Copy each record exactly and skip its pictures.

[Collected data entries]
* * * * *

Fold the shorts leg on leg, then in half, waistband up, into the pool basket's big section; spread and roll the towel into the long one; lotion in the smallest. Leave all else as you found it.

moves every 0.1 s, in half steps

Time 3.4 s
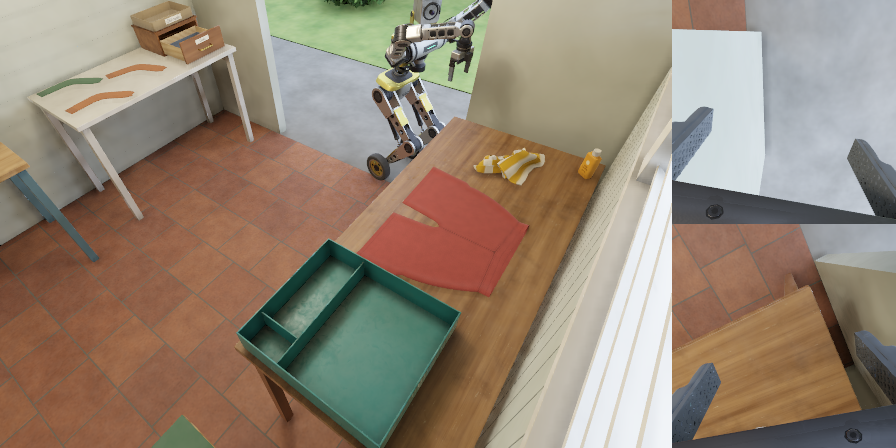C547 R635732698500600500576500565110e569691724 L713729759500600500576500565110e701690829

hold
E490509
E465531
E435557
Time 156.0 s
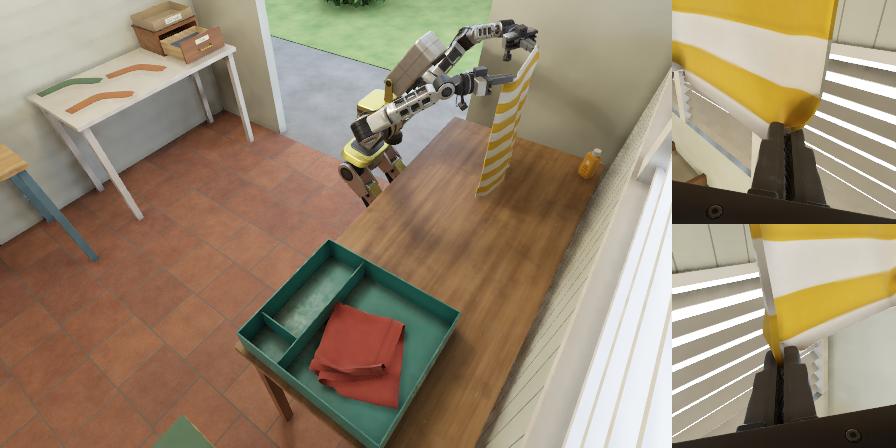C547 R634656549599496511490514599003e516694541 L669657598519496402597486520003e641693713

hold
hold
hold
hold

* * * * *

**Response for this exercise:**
Fold the shorts leg on leg, then in half, waistband up, into the pool basket's big section; spread and roll the towel into the long one; lotion in the smallest. Leave all else as you found it.

moves every 0.1 s, in half steps

Time 3.4 s
C547 R635732698500600500576500565110e569691724 L713729759500600500576500565110e701690829

hold
E490509
E465531
E435557
Time 156.0 s
C547 R634656549599496511490514599003e516694541 L669657598519496402597486520003e641693713

hold
hold
hold
hold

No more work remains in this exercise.